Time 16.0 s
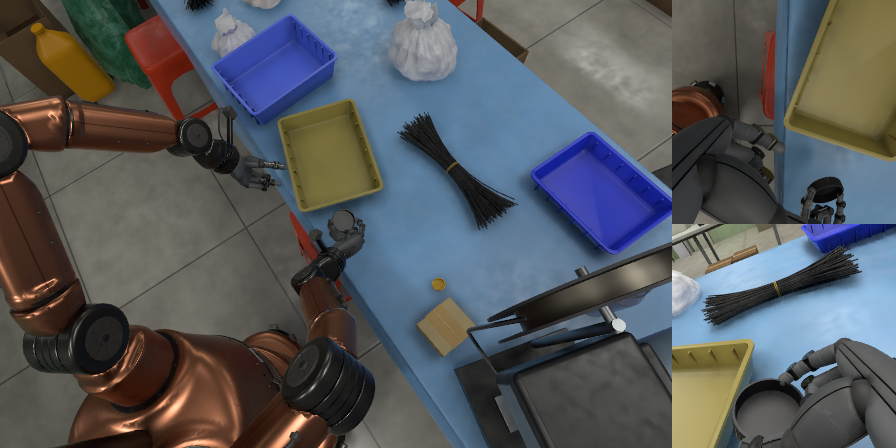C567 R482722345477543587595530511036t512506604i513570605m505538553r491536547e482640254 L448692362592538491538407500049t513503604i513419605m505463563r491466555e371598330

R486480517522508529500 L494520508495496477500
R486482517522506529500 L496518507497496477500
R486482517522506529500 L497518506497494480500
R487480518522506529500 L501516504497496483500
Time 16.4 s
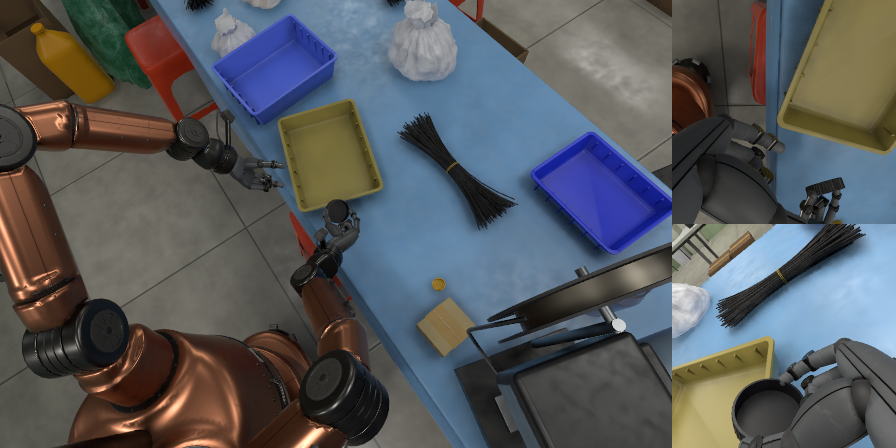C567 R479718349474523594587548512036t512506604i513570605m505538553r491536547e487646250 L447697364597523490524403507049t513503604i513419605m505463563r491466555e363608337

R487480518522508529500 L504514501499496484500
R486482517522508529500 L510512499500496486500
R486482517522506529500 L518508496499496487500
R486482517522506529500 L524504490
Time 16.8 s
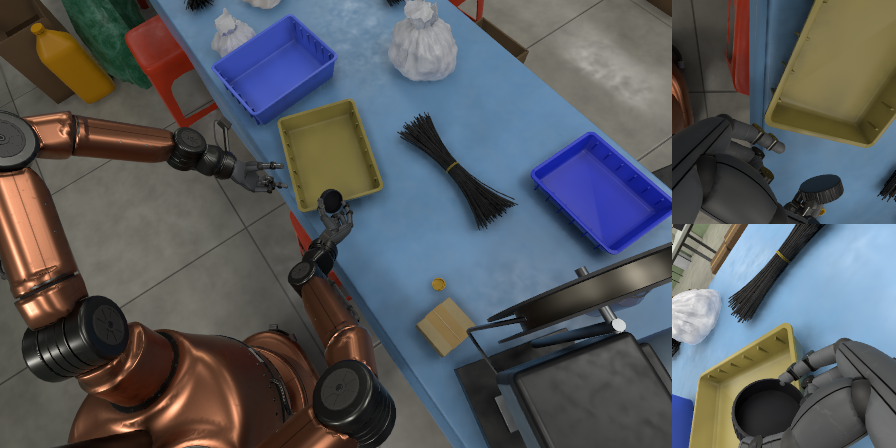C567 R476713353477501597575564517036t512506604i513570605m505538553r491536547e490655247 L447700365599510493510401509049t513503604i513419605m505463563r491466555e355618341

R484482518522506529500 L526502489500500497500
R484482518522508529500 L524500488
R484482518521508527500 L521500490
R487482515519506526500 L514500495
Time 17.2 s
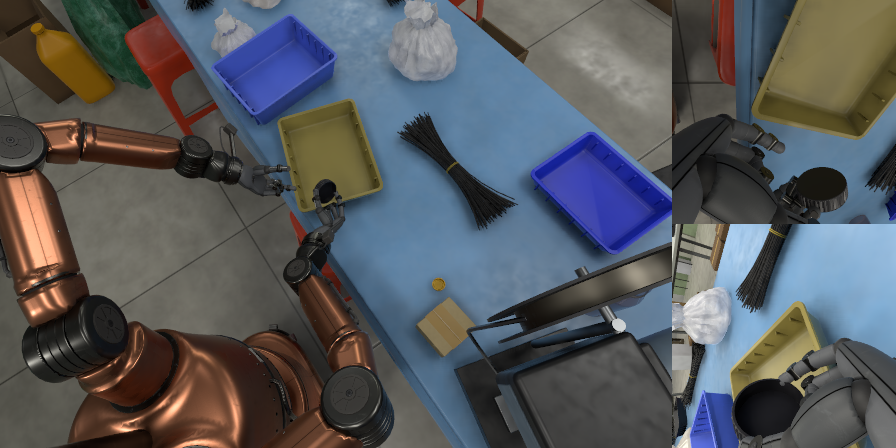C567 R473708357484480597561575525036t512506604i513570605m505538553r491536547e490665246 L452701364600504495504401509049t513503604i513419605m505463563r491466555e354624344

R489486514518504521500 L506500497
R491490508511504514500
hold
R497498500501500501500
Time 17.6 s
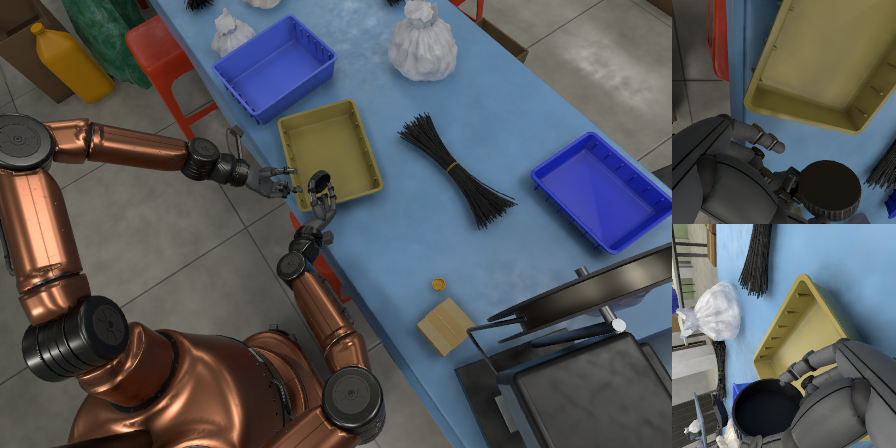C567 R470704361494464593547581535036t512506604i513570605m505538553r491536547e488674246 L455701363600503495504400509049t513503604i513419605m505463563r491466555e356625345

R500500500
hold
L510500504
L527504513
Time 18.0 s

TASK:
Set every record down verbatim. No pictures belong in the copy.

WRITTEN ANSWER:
Time 16.0 s
C567 R482722345477543587595530511036t512506604i513570605m505538553r491536547e482640254 L448692362592538491538407500049t513503604i513419605m505463563r491466555e371598330

R486480517522508529500 L494520508495496477500
R486482517522506529500 L496518507497496477500
R486482517522506529500 L497518506497494480500
R487480518522506529500 L501516504497496483500
Time 16.4 s
C567 R479718349474523594587548512036t512506604i513570605m505538553r491536547e487646250 L447697364597523490524403507049t513503604i513419605m505463563r491466555e363608337

R487480518522508529500 L504514501499496484500
R486482517522508529500 L510512499500496486500
R486482517522506529500 L518508496499496487500
R486482517522506529500 L524504490
Time 16.8 s
C567 R476713353477501597575564517036t512506604i513570605m505538553r491536547e490655247 L447700365599510493510401509049t513503604i513419605m505463563r491466555e355618341

R484482518522506529500 L526502489500500497500
R484482518522508529500 L524500488
R484482518521508527500 L521500490
R487482515519506526500 L514500495
Time 17.2 s
C567 R473708357484480597561575525036t512506604i513570605m505538553r491536547e490665246 L452701364600504495504401509049t513503604i513419605m505463563r491466555e354624344

R489486514518504521500 L506500497
R491490508511504514500
hold
R497498500501500501500
Time 17.6 s
C567 R470704361494464593547581535036t512506604i513570605m505538553r491536547e488674246 L455701363600503495504400509049t513503604i513419605m505463563r491466555e356625345

R500500500
hold
L510500504
L527504513
Time 18.0 s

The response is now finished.